Brilliant work! Why wasn't this dedicated to me? Harumph! :P

The connections you make are crystal clear, and to my knowledge entirely new. Absolutely fascinating.

What I doubt is the connection to Samuel the Lamanite; and I doubt it for two reasons:

First, if the reader were ultimately supposed to relate this to Samuel, the connection could be made clear--e.g., by allusions back to this text in the Samuel story.

Second, the verbal parallels between the Lamoni narrative and the Annunciation have been crafted by someone familiar with the Annunciation story, which presumably makes God or Joseph Smith the one who used the parallel phrasing. Why would Joseph Smith introduce it? Would he have known of the Samuel connection? And why would God have introduced it for a modern audience who wouldn't "get it," not even now since, so far as I can see, the text doesn't establish a Samuel connection; one can only be bewilderedly speculated.
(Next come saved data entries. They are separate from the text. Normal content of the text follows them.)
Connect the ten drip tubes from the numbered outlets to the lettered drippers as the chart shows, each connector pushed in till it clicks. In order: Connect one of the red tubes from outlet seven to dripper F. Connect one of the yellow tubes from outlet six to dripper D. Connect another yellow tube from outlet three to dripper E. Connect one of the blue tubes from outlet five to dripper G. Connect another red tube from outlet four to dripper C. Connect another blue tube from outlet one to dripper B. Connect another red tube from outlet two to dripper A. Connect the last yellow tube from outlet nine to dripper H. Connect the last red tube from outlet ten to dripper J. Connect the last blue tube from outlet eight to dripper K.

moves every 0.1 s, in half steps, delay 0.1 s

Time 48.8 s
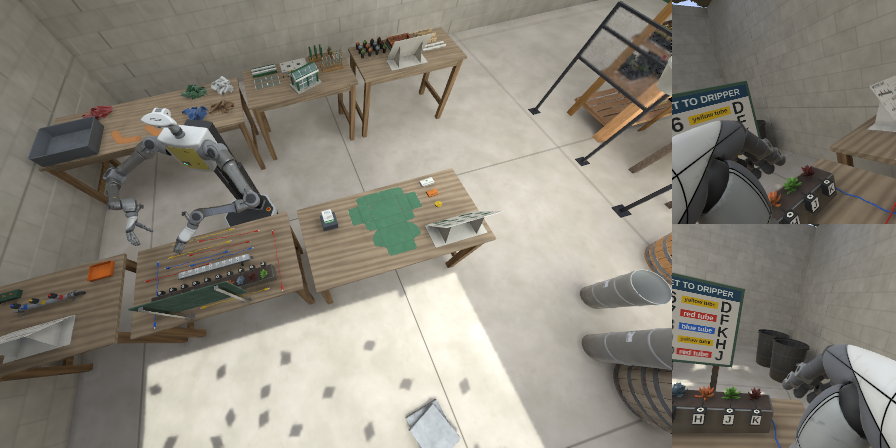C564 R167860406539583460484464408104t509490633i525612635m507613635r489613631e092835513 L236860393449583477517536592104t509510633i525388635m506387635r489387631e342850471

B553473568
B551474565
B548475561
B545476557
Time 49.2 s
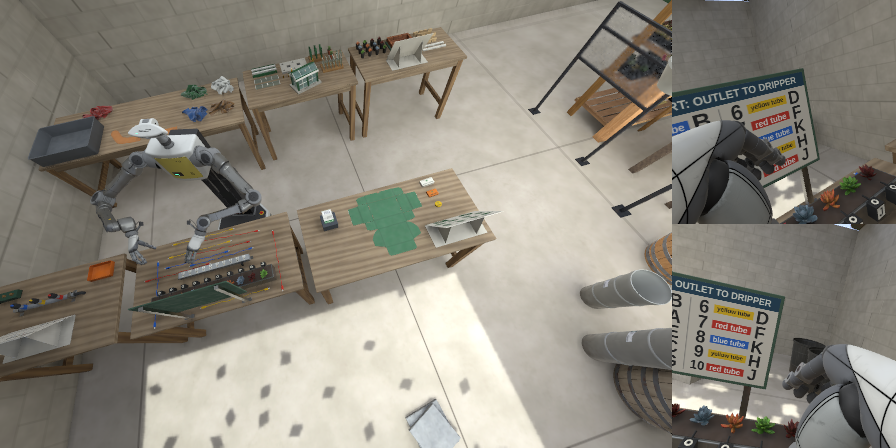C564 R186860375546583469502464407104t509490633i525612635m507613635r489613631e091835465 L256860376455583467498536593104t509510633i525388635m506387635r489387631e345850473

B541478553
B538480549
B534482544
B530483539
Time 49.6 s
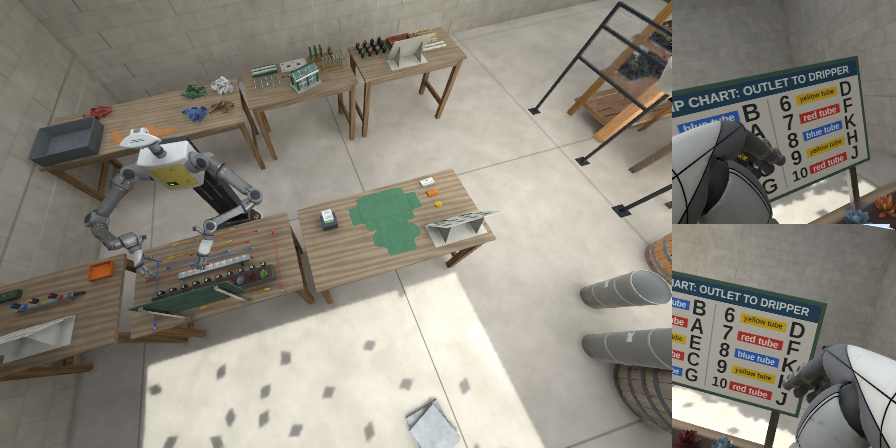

It's also difficult to see the utility of this connection for the latter-day reader.

I have no idea [yet: =) ] why the connection was introduced, but I'd be very surprised if it turns out to be hinting at Samuel the Lamanite.

In any case, we owe you a debt for identifying the connection to be explained. Your readings show that the Book of Mormon is a far richer text than its critics have imagined, and I hope you long continue making and contributing your insight.